Penne piange Giuditta, mamma di 44 anni

Oggi alle 10, i funerali della donna stroncata da una malattia. Sconvolti familiari e amici: «Ti porteremo sempre nel cuore»
PENNE. La comunità di Penne piange una giovane mamma. È morta nella giornata di domenica Giuditta Ranciaffi, 44 anni.
Questa mattina i funerali, alle ore 10, saranno celebrati in forma ristretta per via delle disposizioni in materia di coronavirus nella chiesa di San Massimiliano Kolbe a Penne. Era una ragioniera, diplomata all'istituto tecnico commerciale Guglielmo Marconi.
Una donna con il sorriso sempre stampato sulle labbra, nonostante che gli ultimi anni della sua vita siano stati tormentati da una terribile malattia che, purtroppo, alla fine non le ha lasciato scampo. Da giovane aveva giocato a pallavolo, trasmettendo la sua passione anche alla figlia.
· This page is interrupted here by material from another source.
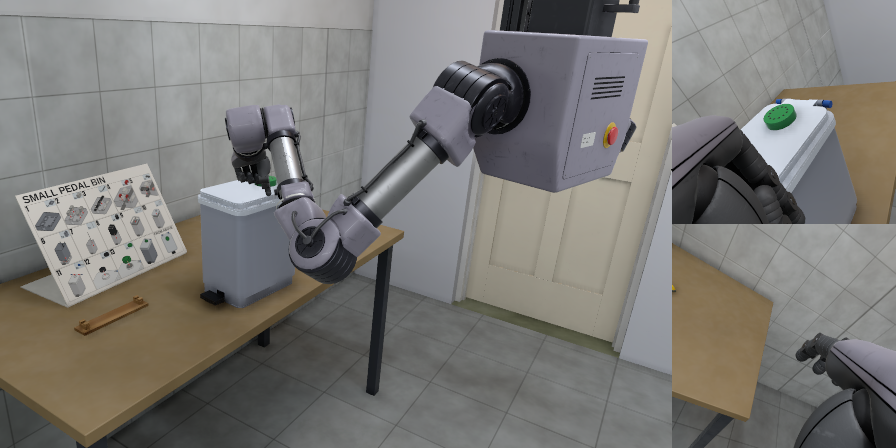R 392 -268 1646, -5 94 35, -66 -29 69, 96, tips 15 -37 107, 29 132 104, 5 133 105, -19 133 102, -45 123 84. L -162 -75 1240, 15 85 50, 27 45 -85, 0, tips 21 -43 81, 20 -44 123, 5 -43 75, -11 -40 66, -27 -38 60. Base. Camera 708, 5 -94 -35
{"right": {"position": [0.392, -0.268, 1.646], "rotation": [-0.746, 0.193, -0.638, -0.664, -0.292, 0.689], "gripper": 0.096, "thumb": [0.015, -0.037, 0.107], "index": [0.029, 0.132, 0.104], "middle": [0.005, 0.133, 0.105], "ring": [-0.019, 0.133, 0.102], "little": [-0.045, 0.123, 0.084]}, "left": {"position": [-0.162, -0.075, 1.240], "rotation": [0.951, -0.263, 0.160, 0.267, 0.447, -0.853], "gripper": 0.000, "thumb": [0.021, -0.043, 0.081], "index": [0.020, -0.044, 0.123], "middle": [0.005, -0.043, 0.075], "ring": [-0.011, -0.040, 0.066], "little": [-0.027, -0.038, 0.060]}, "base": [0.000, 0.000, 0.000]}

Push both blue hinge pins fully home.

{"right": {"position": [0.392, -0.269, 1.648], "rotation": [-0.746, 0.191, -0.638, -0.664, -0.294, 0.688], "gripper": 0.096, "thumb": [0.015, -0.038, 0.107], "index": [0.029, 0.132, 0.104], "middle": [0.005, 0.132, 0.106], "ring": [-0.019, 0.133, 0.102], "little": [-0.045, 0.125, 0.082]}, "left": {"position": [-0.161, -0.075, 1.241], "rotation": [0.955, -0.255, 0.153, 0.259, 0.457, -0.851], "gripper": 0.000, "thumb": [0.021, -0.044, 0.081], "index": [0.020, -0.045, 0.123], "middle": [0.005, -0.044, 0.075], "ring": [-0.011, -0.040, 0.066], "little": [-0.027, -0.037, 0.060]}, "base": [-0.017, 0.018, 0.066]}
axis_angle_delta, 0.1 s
Aveva lavorato negli uffici a livello amministrativo sia in una clinica privata sia alla Miss Sixty. Anni fa, dopo lunghe e dolorose cure, sembrava aver superato la malattia, che purtroppo nei mesi scorsi è tornata beffardamente a farle visita. Giuditta non ha mai mollato e lo ha fatto sempre lasciando una parola dolce a chi le stava accanto. Era una donna bella dentro e fuori. Lascia una figlia di appena 17 anni, Sara, con la quale aveva un rapporto speciale. Affranti anche il fratello Emanuele e i genitori Francesco e Anna Rita.
«È difficile credere che sia vero, se chiudo gli occhi vedo il tuo sorriso, sento il suono della tua risata. Anche nei giorni bui sorridevi sempre. Eri una roccia e ora non ci sei più. Non eravamo solo colleghe, eri tanto di più. Ti stringo forte grande guerriera, hai lottato strenuamente e ti porterò nel cuore per sempre», la ricorda così una sua ex collega su Facebook.
Chi l'ha conosciuta la ricorda come una persona splendida, forte e decisa, ma anche estremamente sensibile e disponibile con il prossimo. La sua morte ha lasciato un grande dispiacere in tutta la comunità pennese.